The Dementias: Hope Through Research


Alpha-synuclein—a protein that is implicated in abnormal clumps called Lewy bodies, which are seen in the brains of people with Parkinson’s disease and some dementias. Disorders in which alpha-synuclein accumulates inside nerve cells are called synucleinopathies.

Alzheimer’s disease—the most common cause of dementia in people age 65 and older. Nearly all brain functions, including memory, movement, language, judgment, and behavior, are eventually affected.

Amyloid—a protein found in the characteristic clumps of tissue (called plaques) that appear in the brains of people with Alzheimer’s disease.
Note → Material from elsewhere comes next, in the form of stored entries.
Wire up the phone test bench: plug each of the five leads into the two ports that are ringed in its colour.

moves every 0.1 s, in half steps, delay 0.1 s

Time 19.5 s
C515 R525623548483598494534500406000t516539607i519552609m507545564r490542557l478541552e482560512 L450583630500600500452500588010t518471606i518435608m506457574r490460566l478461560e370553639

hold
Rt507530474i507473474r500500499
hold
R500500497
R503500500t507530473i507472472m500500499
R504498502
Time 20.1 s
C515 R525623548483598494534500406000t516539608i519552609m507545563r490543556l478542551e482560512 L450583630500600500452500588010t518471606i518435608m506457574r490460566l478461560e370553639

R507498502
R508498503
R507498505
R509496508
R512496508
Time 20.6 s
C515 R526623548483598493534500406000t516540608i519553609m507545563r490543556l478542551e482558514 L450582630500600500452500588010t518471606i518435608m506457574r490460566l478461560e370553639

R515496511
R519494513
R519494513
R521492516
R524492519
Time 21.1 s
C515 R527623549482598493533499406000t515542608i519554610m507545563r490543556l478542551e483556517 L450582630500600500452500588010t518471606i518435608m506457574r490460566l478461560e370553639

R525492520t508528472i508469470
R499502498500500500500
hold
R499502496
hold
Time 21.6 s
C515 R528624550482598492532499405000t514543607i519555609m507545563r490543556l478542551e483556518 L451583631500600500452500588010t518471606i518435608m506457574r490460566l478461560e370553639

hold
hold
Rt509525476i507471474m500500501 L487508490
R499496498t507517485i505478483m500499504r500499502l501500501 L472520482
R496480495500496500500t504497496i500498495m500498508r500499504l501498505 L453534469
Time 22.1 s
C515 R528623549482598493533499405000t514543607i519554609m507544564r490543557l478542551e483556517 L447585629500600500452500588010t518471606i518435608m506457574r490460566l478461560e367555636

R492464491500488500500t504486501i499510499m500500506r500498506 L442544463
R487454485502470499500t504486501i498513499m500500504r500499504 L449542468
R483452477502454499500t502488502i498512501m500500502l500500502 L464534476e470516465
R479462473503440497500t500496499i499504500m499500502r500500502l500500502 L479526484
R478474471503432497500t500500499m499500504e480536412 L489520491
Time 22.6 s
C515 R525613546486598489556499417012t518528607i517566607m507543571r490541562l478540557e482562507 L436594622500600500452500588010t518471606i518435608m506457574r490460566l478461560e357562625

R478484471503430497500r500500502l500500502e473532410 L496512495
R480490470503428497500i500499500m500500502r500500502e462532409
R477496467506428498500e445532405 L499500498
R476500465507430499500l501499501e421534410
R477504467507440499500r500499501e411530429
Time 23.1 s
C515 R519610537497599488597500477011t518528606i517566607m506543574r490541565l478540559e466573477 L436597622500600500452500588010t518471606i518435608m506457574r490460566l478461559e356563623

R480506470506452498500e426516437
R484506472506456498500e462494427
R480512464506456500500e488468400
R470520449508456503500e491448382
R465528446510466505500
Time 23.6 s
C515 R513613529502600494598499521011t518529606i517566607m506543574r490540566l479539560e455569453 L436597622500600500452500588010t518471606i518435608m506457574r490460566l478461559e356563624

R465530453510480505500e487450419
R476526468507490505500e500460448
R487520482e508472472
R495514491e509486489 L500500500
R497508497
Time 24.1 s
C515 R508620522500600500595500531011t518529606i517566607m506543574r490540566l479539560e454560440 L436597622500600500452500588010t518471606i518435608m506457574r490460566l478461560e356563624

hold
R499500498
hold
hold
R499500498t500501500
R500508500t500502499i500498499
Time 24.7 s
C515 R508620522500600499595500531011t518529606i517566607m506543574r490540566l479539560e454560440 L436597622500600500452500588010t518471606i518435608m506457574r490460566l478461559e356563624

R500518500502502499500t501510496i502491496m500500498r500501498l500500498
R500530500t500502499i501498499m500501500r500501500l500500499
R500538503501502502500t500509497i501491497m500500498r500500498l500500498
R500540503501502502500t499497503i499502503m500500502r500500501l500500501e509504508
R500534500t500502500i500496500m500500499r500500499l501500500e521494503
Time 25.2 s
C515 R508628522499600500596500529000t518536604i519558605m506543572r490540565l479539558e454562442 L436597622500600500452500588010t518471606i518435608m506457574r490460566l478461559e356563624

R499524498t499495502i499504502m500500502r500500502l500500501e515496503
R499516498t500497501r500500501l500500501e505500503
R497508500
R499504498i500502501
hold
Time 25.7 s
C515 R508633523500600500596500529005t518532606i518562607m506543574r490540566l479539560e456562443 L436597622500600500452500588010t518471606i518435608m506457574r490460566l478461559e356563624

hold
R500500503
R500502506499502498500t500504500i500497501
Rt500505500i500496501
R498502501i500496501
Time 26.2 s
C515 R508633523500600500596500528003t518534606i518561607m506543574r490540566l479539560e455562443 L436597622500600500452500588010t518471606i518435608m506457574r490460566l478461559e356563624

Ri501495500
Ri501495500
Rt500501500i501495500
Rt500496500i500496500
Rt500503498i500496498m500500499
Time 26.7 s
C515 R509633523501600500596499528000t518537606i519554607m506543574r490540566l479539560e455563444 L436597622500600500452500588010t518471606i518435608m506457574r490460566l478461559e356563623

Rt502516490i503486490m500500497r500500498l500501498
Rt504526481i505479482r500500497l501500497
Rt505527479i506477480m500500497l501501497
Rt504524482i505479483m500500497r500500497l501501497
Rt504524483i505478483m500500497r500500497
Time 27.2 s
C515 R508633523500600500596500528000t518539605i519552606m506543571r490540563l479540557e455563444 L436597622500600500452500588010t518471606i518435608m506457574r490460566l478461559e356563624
Chronic traumatic encephalopathy—a form of dementia caused by repeated traumatic brain injury.

Corticobasal degeneration—a progressive disorder characterized by nerve cell loss and atrophy in multiple areas of the brain.

Dementia—a term for a collection of symptoms that significantly impair thinking and normal activities and relationships.

Dementia with Lewy bodies—a type of Lewy body dementia that is a common form of progressive dementia.

Frontotemporal disorders—a group of dementias characterized by degeneration of nerve cells, especially those in the frontal and temporal lobes of the brain.

HIV-associated dementia—a dementia that results from infection with the human immunodeficiency virus that causes AIDS.

Lewy body dementia—one of the most common types of progressive dementia, characterized by the presence of abnormal structures called Lewy bodies in the brain.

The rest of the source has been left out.